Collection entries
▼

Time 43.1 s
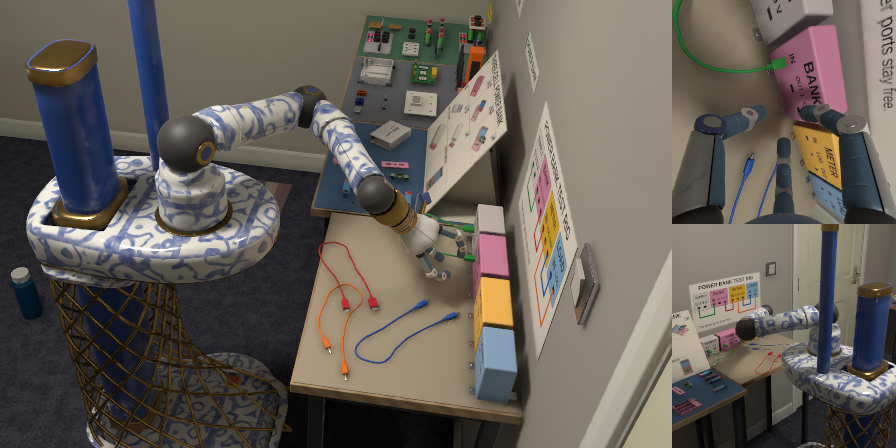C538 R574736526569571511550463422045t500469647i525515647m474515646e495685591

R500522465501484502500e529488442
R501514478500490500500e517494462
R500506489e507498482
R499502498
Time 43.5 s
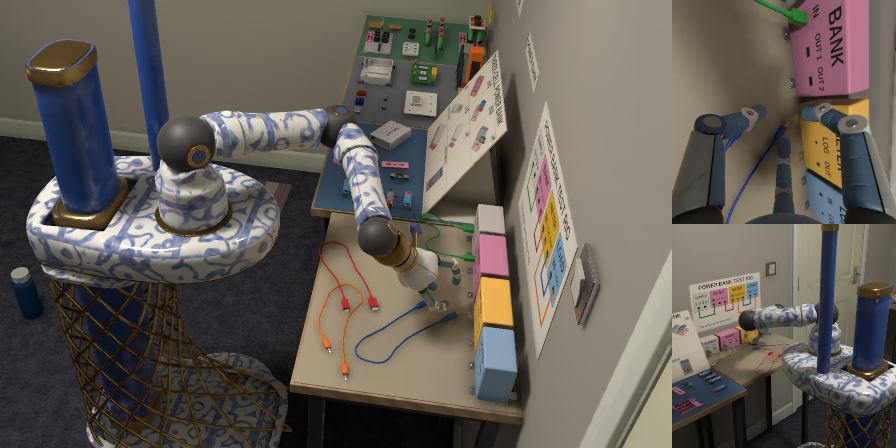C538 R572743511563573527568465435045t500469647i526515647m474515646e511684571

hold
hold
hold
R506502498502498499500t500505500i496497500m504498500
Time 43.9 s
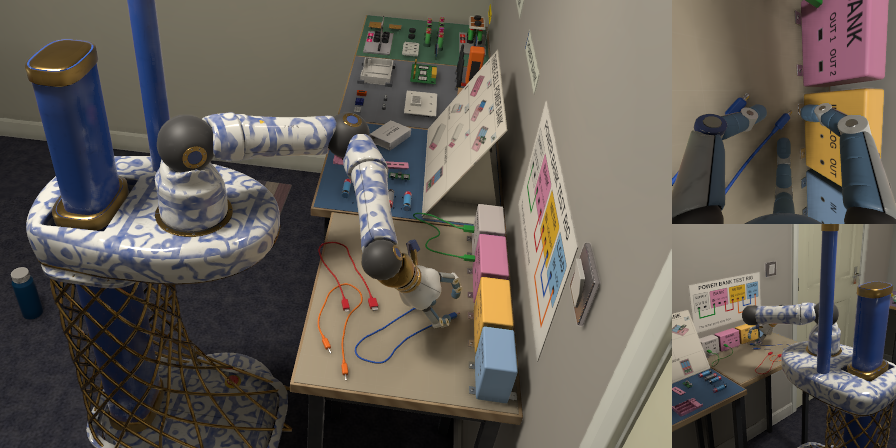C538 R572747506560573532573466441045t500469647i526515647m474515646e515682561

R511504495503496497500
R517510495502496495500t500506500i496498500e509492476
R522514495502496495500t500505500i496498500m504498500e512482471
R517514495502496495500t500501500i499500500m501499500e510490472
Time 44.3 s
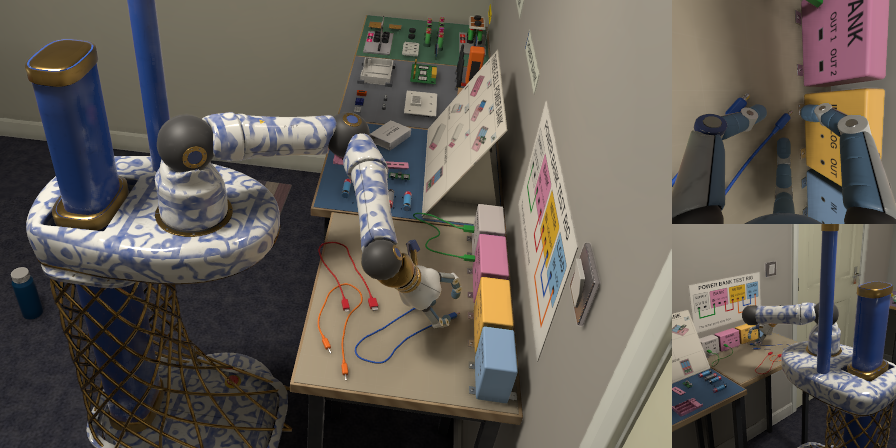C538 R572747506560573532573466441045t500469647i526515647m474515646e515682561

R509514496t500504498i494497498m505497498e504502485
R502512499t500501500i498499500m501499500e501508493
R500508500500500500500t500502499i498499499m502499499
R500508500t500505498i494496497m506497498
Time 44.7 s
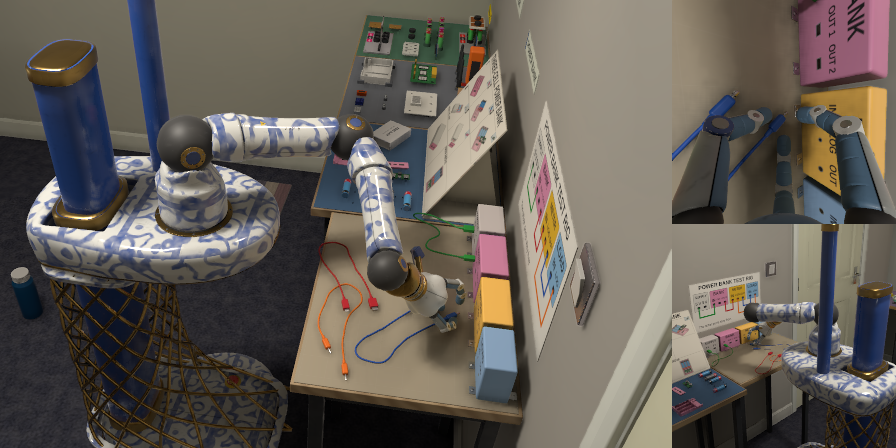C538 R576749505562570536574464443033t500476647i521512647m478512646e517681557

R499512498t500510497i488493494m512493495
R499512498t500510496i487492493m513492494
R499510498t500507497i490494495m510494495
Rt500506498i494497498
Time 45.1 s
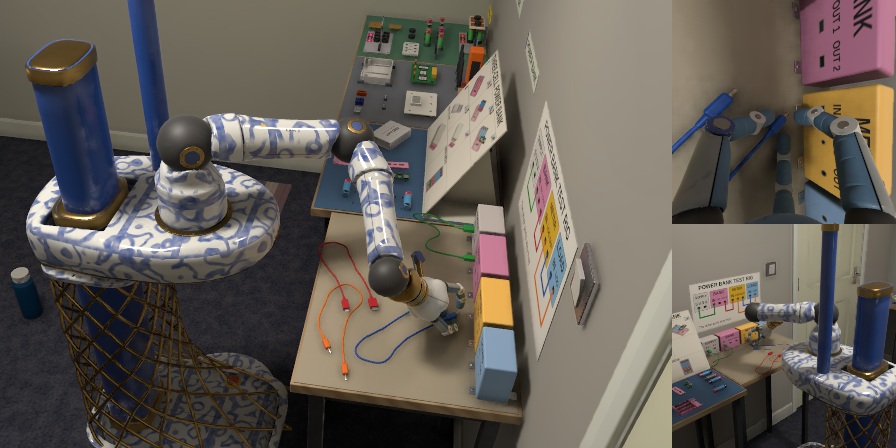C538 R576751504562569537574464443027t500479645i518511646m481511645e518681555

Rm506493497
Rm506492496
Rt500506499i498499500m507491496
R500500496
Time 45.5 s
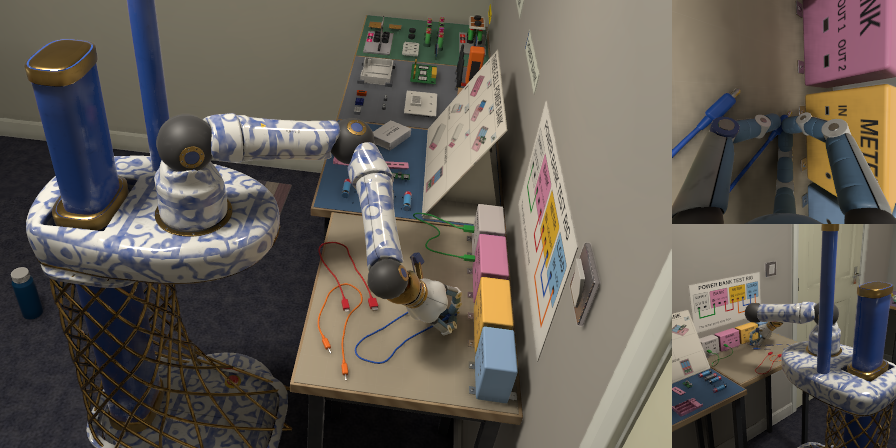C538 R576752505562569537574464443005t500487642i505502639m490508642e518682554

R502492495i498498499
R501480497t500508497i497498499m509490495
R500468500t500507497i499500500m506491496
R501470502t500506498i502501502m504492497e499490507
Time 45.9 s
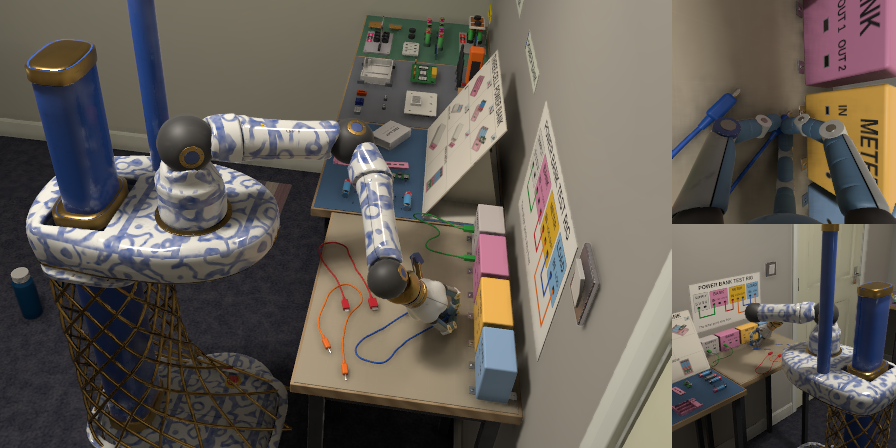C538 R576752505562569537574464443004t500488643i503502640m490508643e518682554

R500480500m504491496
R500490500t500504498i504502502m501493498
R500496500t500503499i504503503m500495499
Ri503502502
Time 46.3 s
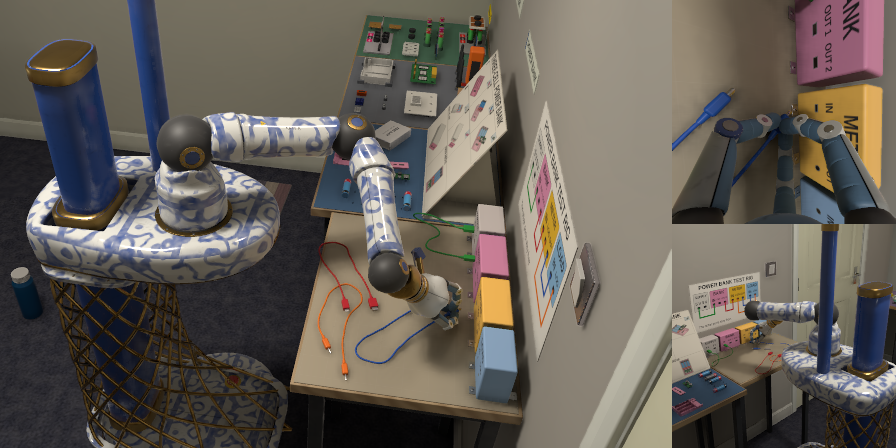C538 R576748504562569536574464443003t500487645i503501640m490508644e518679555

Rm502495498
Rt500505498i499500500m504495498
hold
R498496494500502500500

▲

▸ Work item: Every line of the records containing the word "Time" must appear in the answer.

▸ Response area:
Time 43.1 s
Time 43.5 s
Time 43.9 s
Time 44.3 s
Time 44.7 s
Time 45.1 s
Time 45.5 s
Time 45.9 s
Time 46.3 s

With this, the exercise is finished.